If I had to pick the one thing I've consistently been working towards and struggling with, it is a deeper connection with my intuitive self. Recently, I picked up Clarissa Pinkola Estés Women Who Run With the Wolves, a book I bought way back when everyone was reading it. Based upon the bookmark still in the book, I never finished it. I started reading it again this past weekend and it speaks to me now in ways I realize I was in no way ready to comprehend when I was younger. The one gift of getting older is re-discovering art, books, words that reveal insights visible only to eyes that have seen and experienced more of Life.
Reading Estés, I am uncovering where I am in the process of reclaiming the gifts I believed where closed off to me. Cultivating the ability to listen to and then trust my intuition is my major task in learning to believe in myself as a creative, competent, loveable and loving person. It is comforting to read that one never loses one's intuitive abilities; it is the connection to one's inner wisdom that is weak and needs to be rebuilt. But there still has to be in place some sort of trusting of that voice. My problem has always been discerning which is the voice of fear scaring me away from my soul's dreams, and intuition which is working on my behalf to keep me safe and on course.
So I read this passage with senses alerted: "There is no greater blessing mother can give her daughter than a reliable sense of the veracity of her own intuition. Intuition is handed from parent to child in the simplest ways: 'You have good judgment. What do you think lies hidden behind all this?'" As a daughter and now as a mother, this transmission of trust leaps out at me as The Task that proceeds all others. How to recreate this transmission for myself is the question.

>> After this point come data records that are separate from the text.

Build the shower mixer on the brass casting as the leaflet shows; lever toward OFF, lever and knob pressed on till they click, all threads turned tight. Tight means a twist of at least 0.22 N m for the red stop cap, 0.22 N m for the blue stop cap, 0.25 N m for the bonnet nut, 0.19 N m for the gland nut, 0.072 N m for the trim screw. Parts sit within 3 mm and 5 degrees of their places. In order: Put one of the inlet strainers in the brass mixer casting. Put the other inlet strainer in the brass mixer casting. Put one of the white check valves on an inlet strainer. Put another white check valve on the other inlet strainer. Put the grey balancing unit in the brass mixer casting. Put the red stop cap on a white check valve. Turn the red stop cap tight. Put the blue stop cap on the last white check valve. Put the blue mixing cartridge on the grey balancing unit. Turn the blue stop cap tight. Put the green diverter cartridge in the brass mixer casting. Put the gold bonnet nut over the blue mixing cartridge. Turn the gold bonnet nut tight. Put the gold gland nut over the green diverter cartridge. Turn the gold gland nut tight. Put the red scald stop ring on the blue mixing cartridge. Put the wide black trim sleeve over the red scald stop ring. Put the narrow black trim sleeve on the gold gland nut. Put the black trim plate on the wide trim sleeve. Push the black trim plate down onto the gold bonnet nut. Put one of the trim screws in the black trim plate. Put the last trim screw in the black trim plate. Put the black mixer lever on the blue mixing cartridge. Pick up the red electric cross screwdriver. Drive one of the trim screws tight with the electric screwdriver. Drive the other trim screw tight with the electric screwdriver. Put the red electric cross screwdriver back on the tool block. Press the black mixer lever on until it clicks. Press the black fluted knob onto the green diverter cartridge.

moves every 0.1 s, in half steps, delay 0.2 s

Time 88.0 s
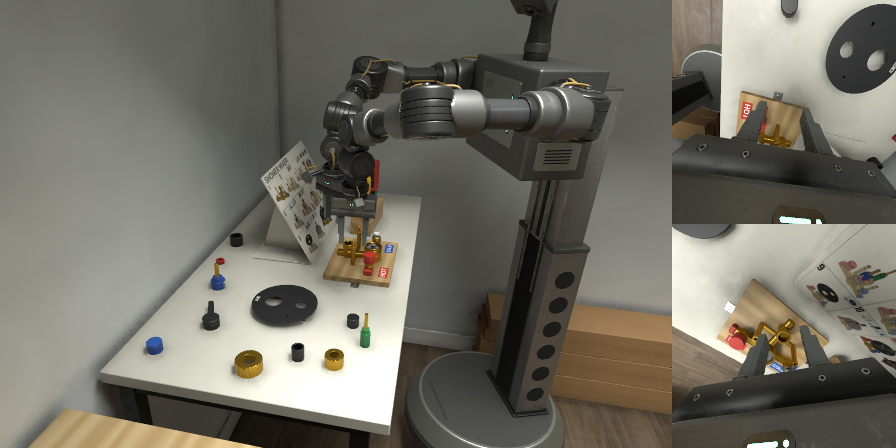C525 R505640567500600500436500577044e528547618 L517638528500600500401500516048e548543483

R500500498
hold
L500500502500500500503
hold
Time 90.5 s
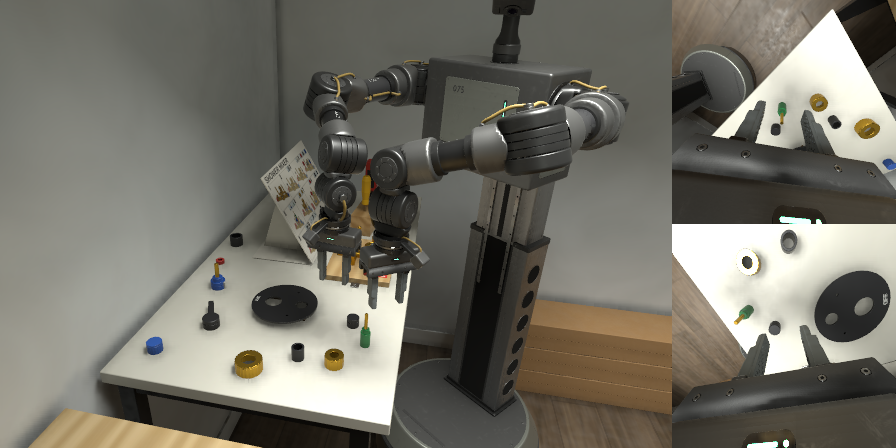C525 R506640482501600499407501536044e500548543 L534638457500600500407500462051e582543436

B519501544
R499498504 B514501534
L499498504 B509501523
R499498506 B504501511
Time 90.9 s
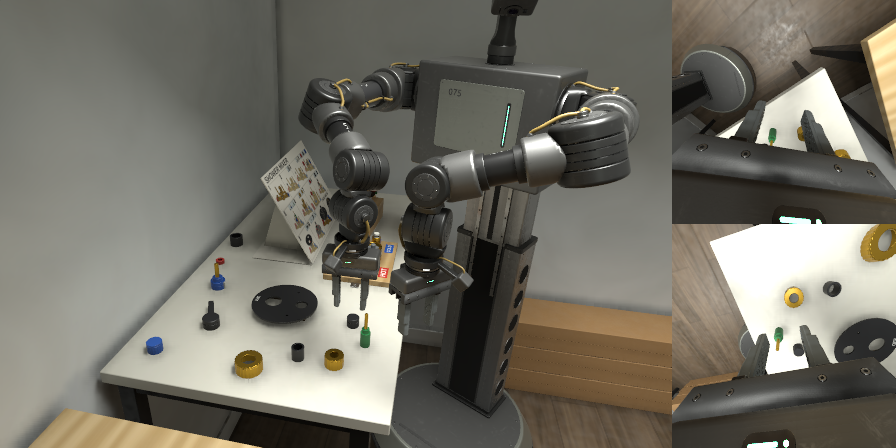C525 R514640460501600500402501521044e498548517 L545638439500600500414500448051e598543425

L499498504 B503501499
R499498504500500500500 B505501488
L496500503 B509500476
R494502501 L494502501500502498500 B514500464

I've read about strengthening intuition by starting small. Driving to work, I gently inquire "which route should I take today?" And then I ventured off my usual route and land smack in the middle of an accident and huge traffic jam. My problem is, I'm not clear as to which voice speaks first and like a dog sitting between two toys, I'm conflicted as to which impulse to act upon.
But I am reminded of the one time when I stayed the course, even when all signs appeared to be telling me to change direction. Thinking about Cowgirl and her centrality in my life, I realize I dwell on her so much because for so long I tried to convince myself that parenting was not the right path for me. When I was younger, I would say "one day I want to have a child ... just not now." "Not now" stretched out over years and then I began to believe maybe being a mother was not a role I wanted to take on. I was teaching yoga, deep into my own studies, loved to travel and I needed and craved solitude on a regular basis. A child just would not fit into my life.

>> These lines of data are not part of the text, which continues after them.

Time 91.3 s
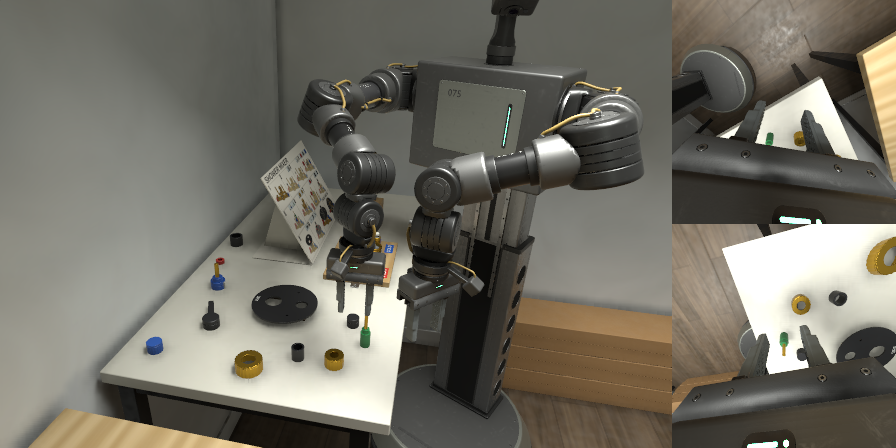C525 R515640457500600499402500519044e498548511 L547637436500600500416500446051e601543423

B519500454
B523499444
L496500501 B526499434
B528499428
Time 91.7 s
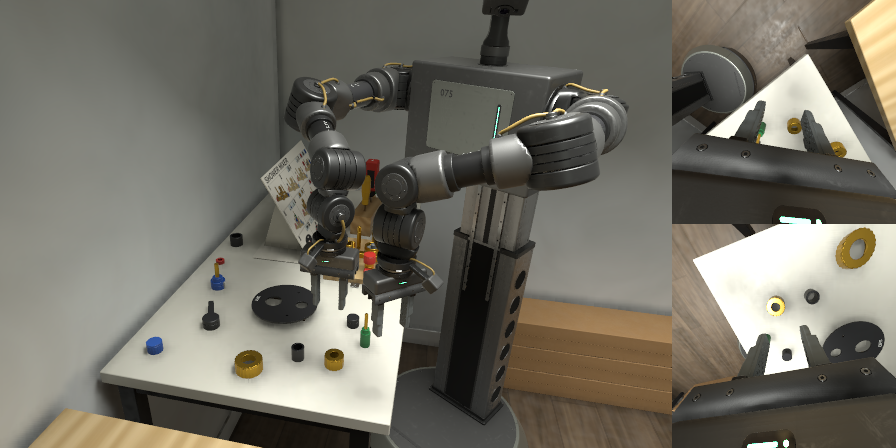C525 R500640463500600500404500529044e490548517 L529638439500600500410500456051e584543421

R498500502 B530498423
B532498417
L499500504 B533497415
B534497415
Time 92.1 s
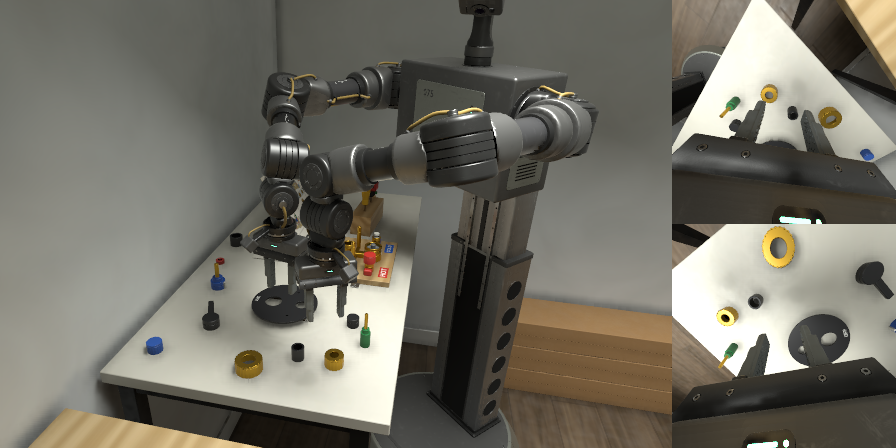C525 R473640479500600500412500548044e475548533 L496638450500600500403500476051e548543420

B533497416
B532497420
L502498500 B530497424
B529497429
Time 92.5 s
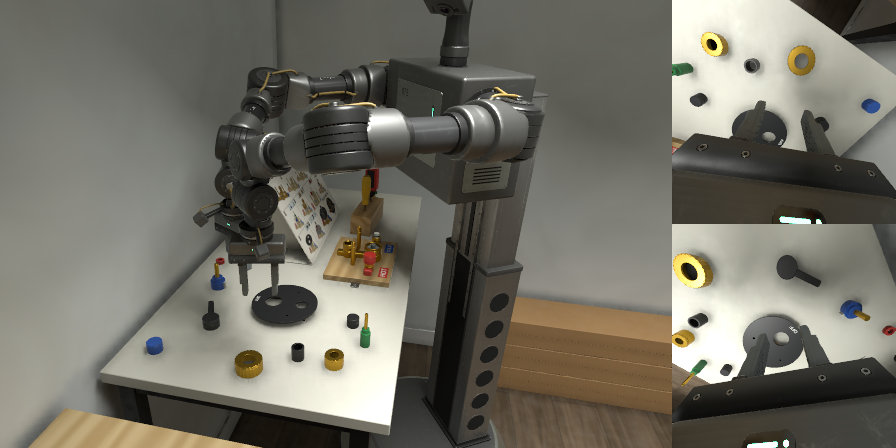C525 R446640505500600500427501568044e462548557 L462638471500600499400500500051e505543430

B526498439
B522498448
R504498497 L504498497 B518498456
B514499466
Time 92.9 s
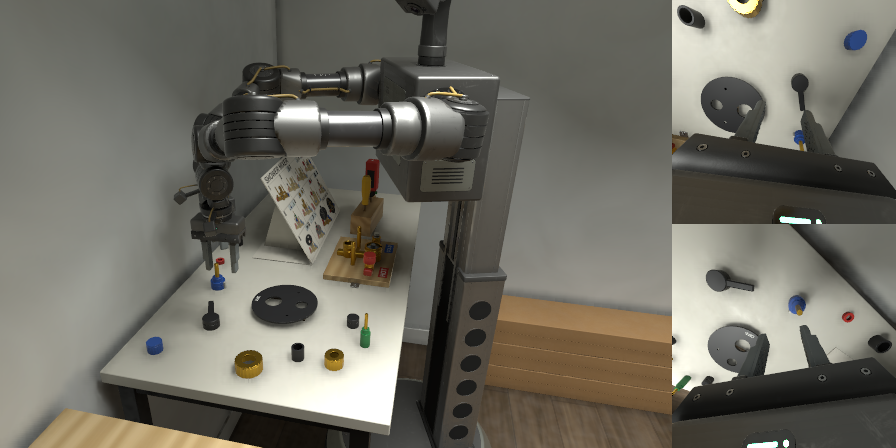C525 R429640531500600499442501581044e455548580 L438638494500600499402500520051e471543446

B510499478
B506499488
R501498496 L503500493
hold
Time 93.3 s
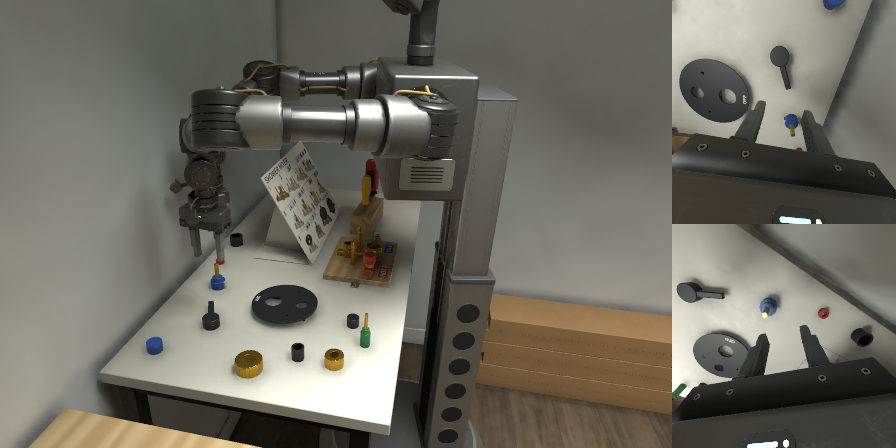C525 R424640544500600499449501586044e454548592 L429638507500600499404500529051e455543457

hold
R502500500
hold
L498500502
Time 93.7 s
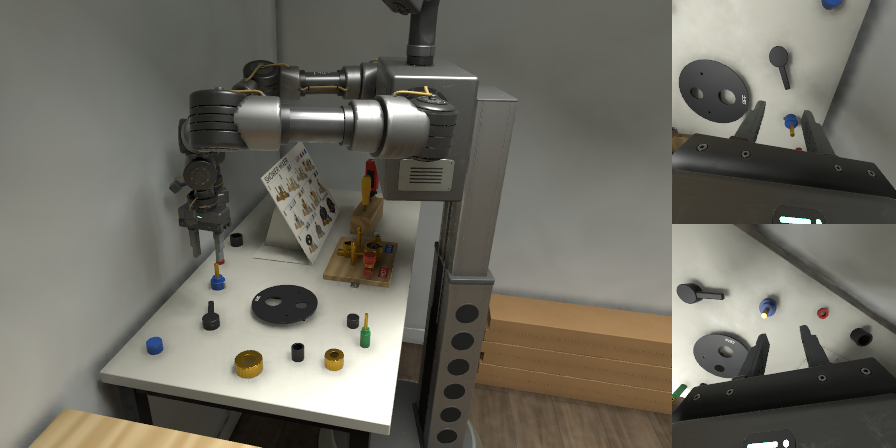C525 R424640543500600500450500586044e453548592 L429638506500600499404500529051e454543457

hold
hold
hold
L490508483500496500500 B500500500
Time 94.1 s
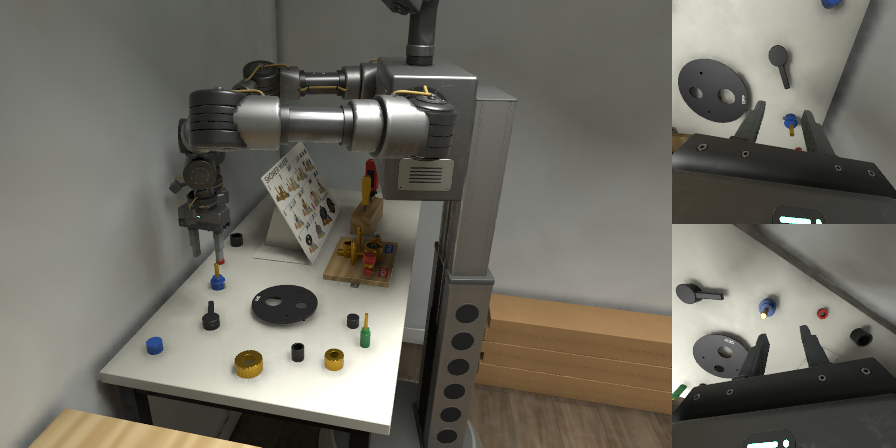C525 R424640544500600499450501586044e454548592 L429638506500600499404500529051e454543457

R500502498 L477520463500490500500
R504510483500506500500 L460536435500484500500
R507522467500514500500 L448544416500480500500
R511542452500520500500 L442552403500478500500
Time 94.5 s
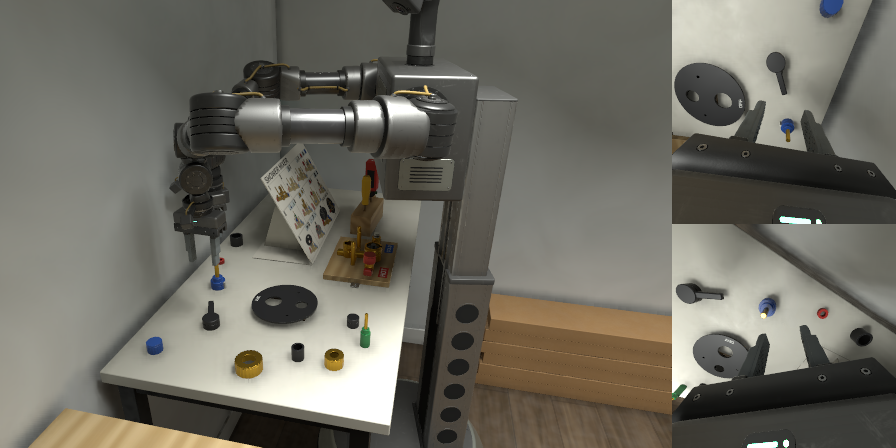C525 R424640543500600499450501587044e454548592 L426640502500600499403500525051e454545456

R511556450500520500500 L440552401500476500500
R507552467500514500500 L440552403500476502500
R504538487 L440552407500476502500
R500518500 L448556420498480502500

Thankfully, there was a teeny tiny part of me that recognized the deep sadness whenever I would say "I don't think so" in response to the question "do you want to have children?" Wiser women recognized the fear and doubt in my eyes because that is exactly what held me back from embracing the notion of motherhood. I can point to one conversation over tea where the seeds of believing were planted in my consciousness by a dear friend who talked about how parenting would transform me and my practice.
A few years later (because it does take me that long to let trust to sink in) I found myself unexpectedly pregnant. Here was the sign I was waiting for! The universe was telling me the direction to move. Except a few weeks later I miscarried. So what now? Looking for signs, I would say I was being directed towards my original course. Except I ignored those "signs" and decided to follow my heart. And that path was like wading forward into the ocean, wave after wave trying to knock me over. Each step required me to stand strong, affirming "yes, I want this" when everything seemed bent on dissuading me from my dream.
I am realizing intuition is not always a voice that I will hear in my head. Intuition, for me, comes when I act before thinking. I believe the impetus comes from my heart. It is a feeling inside that directs me to impulsively sign up for a course that I've just heard about; say "yes" to a spontaneously offered invitation; run after a person I just met in store and invite them to a concert; lock eyes with a dog or cat and declare "that one!"; or pick up the phone and ask for an application to adopt. Connecting to my intuition is like trying to hold onto a soap bubble: try too hard and it pops. I have to stay soft, open and relaxed.
When I think about some of these moments when I was guided by my intuition, I think "those were a good decisions; what lies hidden behind all of it?" In ever instance, a force greater than myself moved me to act. Looking at my daughter, I realize the only thing that could have conquered my immense fear and doubt was Love. I focus upon her in my art and my writing because she is the most tangible sign of my living Fearlessly. In remembering that act, I am connected with my inner Warrior. I recognize my power and I know I will cultivate a healthy relationship with my inner sage.
Most of all, I hope to teach my daughter to hear and trust hers.
above is a project for the Radiant Goddess ecourse. Together, Cowgirl & I painted with our fingers our expression of Radiance.